Pasek Apple Watch sam dopasuje się do użytkownika
Najnowszy patent Apple podniesie komfort korzystania z Apple Watch. Opisuje bowiem specjalny typ paska, który automatycznie dopasuje się do nadgarstka użytkownika.
Problemem obecnym w wielu zegarkach jest dopasowanie paska lub bransolety do szerokości nadgarstka użytkownika. Nie zawsze da się to zrobić w taki sposób, by idealnie przylegała do ciała i często pojawiają się luzy. Obniżają komfort użytkowania sprzętu, a w skrajnych przypadkach mogą prowadzić do otarć skóry.
Podobny problem dotyczy też smartwatchy takich jak Apple Watch, jednak inżynierowie Apple mogą mieć ciekawy pomysł na jego rozwiązanie. Natrafiono bowiem na nowy patent, który sugeruje coś w rodzaju samozaciskającego się paska. W opisie patentu czytamy, że pasek będzie utrzymywał stałe napięcie podczas noszenia. Zmiany jego długości mogą nastąpić automatycznie, aby uwzględnić zmiany rozmiaru i obwodu nadgarstka podczas jego ruchu.
Dzięki temu zarówno pasek jak i sam zegarek, będą ściśle przylegały do ciała noszącego. To z kolei nie tylko odniesie komfort użytkowania sprzętu, ale dodatkowo może zoptymalizować działanie sensorów w pasku oraz obudowie.
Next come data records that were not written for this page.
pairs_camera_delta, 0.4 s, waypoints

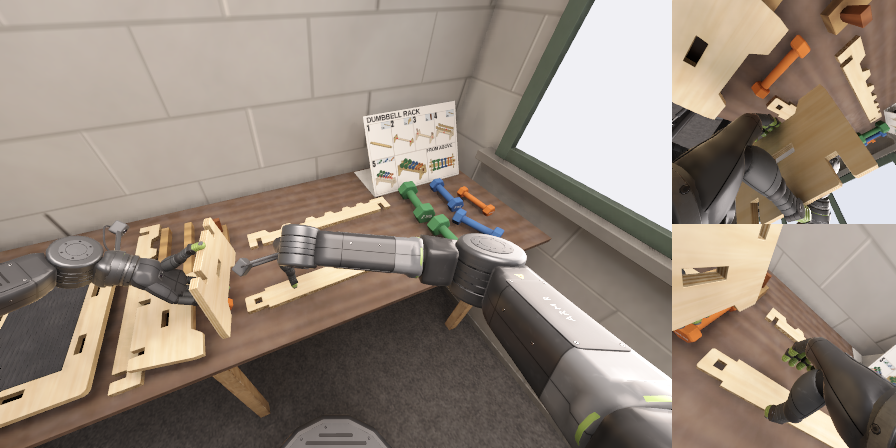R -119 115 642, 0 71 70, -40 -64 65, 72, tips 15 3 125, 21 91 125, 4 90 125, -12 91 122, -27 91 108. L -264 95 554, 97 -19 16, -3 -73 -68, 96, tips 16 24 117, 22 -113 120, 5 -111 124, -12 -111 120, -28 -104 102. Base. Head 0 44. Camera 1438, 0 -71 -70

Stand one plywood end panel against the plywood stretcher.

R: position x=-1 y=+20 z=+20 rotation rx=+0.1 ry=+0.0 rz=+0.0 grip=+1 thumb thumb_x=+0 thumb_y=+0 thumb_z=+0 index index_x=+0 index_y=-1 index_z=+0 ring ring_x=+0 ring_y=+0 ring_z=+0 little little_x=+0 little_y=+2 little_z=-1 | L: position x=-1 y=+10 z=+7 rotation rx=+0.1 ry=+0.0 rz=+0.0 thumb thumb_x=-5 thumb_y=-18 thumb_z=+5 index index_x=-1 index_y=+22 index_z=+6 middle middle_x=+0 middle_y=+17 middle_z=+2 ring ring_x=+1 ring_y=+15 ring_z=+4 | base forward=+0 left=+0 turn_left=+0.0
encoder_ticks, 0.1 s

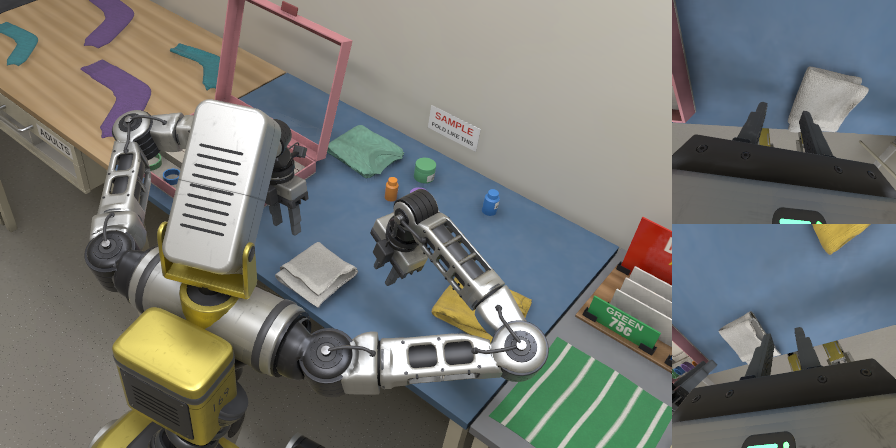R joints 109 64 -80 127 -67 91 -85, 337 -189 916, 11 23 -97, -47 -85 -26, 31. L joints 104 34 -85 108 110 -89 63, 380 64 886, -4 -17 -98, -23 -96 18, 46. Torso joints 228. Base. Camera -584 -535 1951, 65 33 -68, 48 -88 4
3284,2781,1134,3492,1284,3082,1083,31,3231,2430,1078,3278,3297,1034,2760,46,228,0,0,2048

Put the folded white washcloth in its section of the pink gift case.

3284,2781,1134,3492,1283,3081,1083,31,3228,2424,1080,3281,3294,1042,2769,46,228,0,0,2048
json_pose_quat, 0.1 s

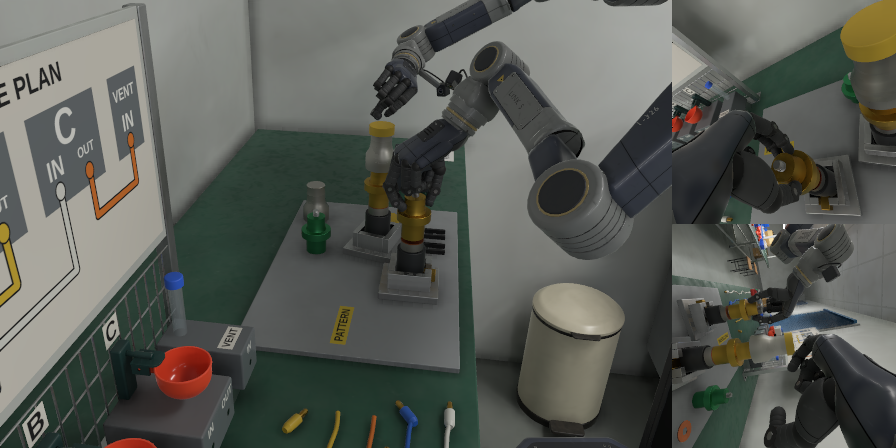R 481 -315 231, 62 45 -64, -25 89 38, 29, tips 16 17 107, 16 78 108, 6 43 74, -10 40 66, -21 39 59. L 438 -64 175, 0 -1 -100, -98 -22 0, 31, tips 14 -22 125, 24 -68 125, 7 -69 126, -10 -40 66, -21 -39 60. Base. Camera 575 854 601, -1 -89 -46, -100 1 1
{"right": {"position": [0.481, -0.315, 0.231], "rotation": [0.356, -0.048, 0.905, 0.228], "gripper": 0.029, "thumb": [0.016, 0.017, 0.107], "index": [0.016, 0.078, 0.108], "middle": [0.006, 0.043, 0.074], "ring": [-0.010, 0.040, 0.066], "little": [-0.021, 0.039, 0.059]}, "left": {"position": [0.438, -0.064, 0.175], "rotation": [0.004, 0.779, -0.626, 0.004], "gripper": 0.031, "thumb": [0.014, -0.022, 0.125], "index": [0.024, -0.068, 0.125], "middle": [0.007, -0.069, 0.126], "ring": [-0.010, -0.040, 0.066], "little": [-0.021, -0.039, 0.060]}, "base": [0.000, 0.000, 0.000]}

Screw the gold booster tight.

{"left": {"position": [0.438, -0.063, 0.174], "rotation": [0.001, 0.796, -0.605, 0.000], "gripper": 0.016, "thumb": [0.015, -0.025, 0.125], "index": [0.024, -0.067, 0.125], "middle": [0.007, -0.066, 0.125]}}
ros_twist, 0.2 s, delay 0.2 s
Innymi słowy, ścisłe przyleganie do ciała, poprawi dokładność czujników fizjologicznych.
Naturalne musimy pamiętać, że opatentowanie jakiegoś pomysłu nie jest równoznaczne z wprowadzeniem do go użytku. Apple zabezpiecza wiele koncepcji, z których potem nigdy nie korzysta. Ten pomysł mógłby być jednak bardzo użyteczny, jeśli tylko uda się znaleźć odpowiednie materiały.